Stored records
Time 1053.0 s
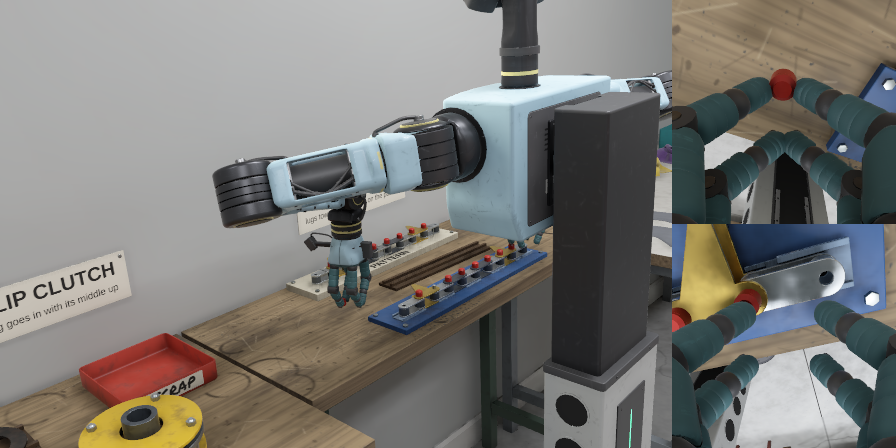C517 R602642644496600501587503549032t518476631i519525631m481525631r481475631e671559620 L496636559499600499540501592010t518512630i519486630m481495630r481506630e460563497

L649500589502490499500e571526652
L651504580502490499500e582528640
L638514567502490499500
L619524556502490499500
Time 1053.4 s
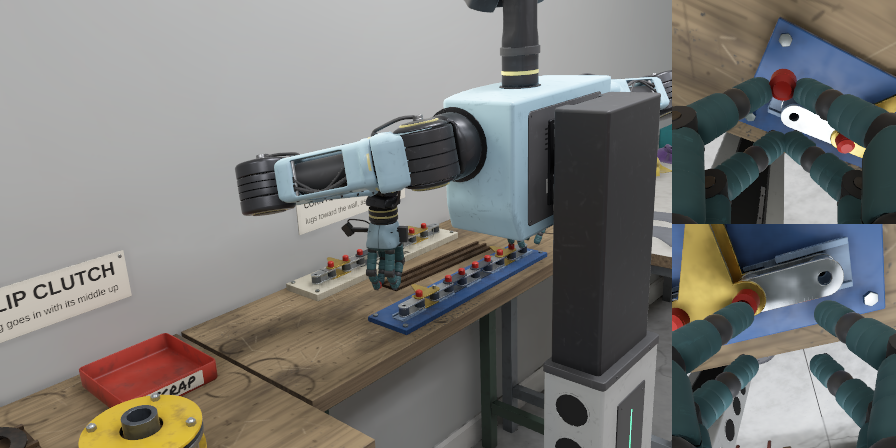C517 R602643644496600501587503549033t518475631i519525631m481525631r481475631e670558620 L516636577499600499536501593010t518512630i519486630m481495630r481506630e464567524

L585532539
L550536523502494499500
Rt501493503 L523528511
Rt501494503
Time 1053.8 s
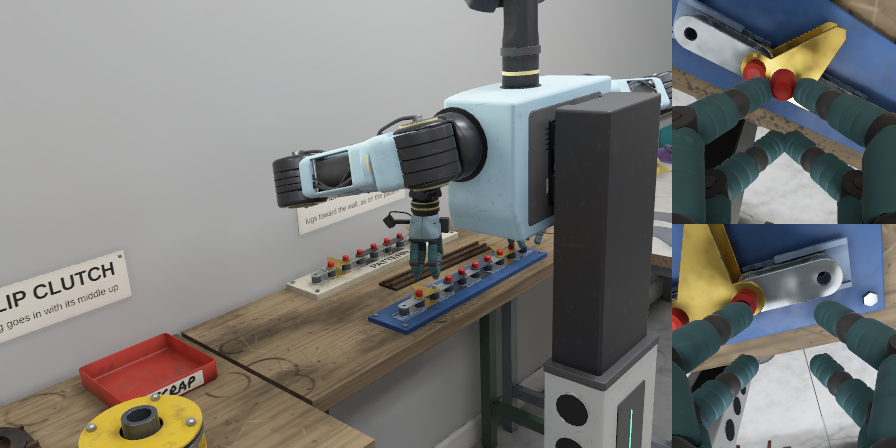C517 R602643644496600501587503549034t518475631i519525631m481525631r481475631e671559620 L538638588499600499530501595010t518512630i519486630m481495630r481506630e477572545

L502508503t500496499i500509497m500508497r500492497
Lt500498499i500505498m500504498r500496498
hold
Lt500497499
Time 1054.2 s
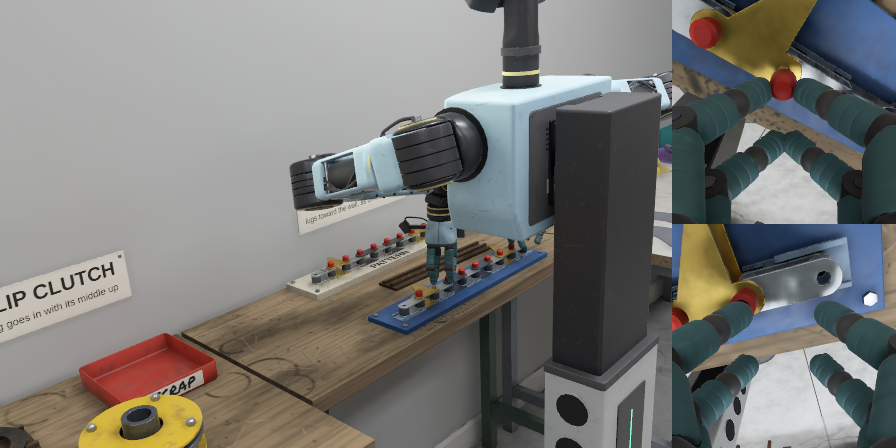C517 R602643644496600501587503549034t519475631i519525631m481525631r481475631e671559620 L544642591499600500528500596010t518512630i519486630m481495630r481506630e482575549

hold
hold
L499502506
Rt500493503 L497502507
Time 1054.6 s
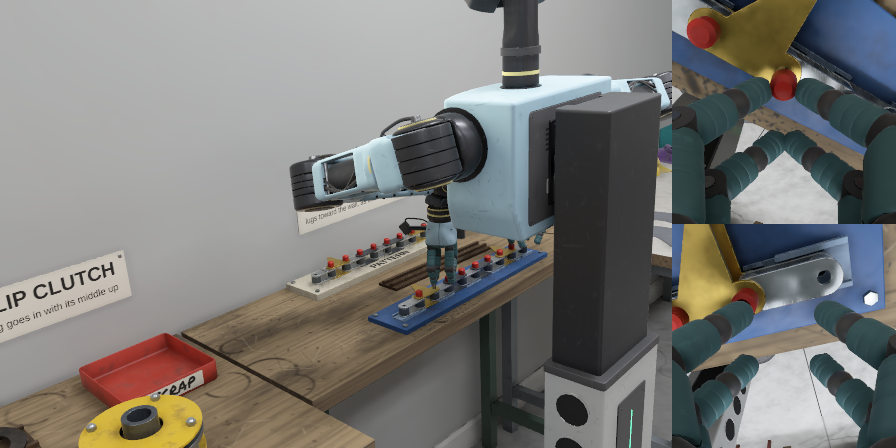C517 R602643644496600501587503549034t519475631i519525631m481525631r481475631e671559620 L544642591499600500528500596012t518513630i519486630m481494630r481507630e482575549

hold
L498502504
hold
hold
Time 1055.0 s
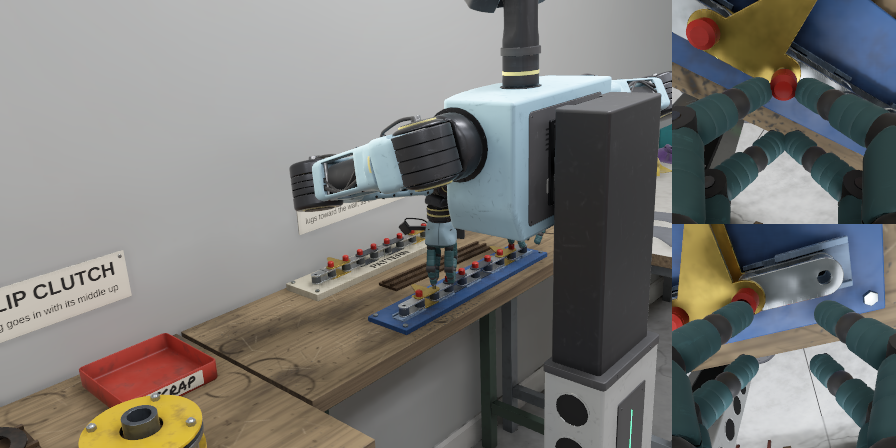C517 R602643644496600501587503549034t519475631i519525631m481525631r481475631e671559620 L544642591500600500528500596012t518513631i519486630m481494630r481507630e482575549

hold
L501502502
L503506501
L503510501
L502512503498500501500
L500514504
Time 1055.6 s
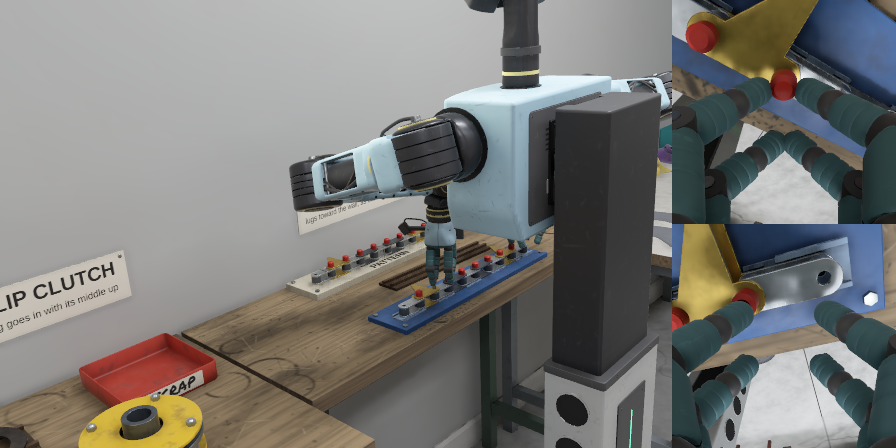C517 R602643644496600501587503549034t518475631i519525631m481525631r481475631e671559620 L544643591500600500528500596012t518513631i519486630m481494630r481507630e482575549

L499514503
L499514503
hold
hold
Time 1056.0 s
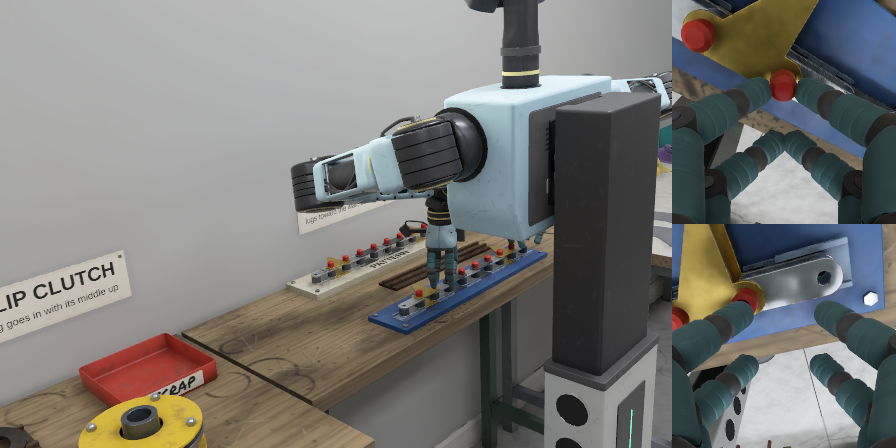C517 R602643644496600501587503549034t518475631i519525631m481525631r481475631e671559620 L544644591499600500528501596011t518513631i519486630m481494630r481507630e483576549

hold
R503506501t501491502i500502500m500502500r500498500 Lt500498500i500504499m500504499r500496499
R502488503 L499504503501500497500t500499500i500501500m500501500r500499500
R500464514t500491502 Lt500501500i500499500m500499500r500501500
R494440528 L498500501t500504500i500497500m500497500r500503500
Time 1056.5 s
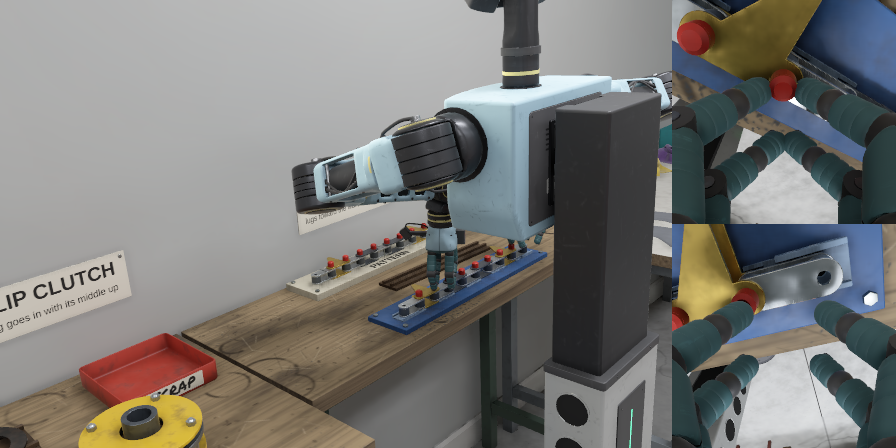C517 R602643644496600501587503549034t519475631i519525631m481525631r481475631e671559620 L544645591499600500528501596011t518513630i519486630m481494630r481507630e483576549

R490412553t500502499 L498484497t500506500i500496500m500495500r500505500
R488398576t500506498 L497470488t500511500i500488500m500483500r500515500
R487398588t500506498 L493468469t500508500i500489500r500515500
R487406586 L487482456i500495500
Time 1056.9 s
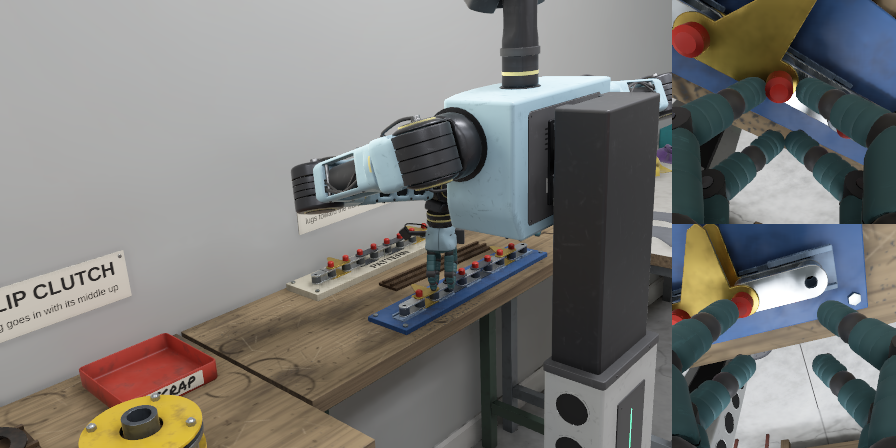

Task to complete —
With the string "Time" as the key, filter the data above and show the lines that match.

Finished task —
Time 1053.0 s
Time 1053.4 s
Time 1053.8 s
Time 1054.2 s
Time 1054.6 s
Time 1055.0 s
Time 1055.6 s
Time 1056.0 s
Time 1056.5 s
Time 1056.9 s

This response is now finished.